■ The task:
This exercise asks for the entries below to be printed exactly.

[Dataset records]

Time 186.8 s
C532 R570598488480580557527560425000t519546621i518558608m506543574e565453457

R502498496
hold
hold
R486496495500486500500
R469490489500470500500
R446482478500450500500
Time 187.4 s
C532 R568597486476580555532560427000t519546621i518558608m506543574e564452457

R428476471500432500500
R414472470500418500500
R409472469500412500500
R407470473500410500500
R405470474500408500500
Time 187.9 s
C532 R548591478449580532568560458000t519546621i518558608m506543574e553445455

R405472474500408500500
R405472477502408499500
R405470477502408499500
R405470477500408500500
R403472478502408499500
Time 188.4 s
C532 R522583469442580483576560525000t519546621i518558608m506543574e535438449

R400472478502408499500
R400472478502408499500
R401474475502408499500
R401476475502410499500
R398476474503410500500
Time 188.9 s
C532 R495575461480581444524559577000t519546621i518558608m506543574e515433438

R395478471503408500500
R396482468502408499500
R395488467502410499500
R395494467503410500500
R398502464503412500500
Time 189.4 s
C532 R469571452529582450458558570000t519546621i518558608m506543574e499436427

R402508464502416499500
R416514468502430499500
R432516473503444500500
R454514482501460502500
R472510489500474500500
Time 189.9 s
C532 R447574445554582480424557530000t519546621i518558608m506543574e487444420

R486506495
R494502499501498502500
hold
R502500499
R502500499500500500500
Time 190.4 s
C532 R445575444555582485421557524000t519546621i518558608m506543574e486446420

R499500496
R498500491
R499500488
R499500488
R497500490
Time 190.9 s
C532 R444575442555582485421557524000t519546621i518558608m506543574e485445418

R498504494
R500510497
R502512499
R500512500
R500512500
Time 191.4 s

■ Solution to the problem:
Time 186.8 s
C532 R570598488480580557527560425000t519546621i518558608m506543574e565453457

R502498496
hold
hold
R486496495500486500500
R469490489500470500500
R446482478500450500500
Time 187.4 s
C532 R568597486476580555532560427000t519546621i518558608m506543574e564452457

R428476471500432500500
R414472470500418500500
R409472469500412500500
R407470473500410500500
R405470474500408500500
Time 187.9 s
C532 R548591478449580532568560458000t519546621i518558608m506543574e553445455

R405472474500408500500
R405472477502408499500
R405470477502408499500
R405470477500408500500
R403472478502408499500
Time 188.4 s
C532 R522583469442580483576560525000t519546621i518558608m506543574e535438449

R400472478502408499500
R400472478502408499500
R401474475502408499500
R401476475502410499500
R398476474503410500500
Time 188.9 s
C532 R495575461480581444524559577000t519546621i518558608m506543574e515433438

R395478471503408500500
R396482468502408499500
R395488467502410499500
R395494467503410500500
R398502464503412500500
Time 189.4 s
C532 R469571452529582450458558570000t519546621i518558608m506543574e499436427

R402508464502416499500
R416514468502430499500
R432516473503444500500
R454514482501460502500
R472510489500474500500
Time 189.9 s
C532 R447574445554582480424557530000t519546621i518558608m506543574e487444420

R486506495
R494502499501498502500
hold
R502500499
R502500499500500500500
Time 190.4 s
C532 R445575444555582485421557524000t519546621i518558608m506543574e486446420

R499500496
R498500491
R499500488
R499500488
R497500490
Time 190.9 s
C532 R444575442555582485421557524000t519546621i518558608m506543574e485445418

R498504494
R500510497
R502512499
R500512500
R500512500
Time 191.4 s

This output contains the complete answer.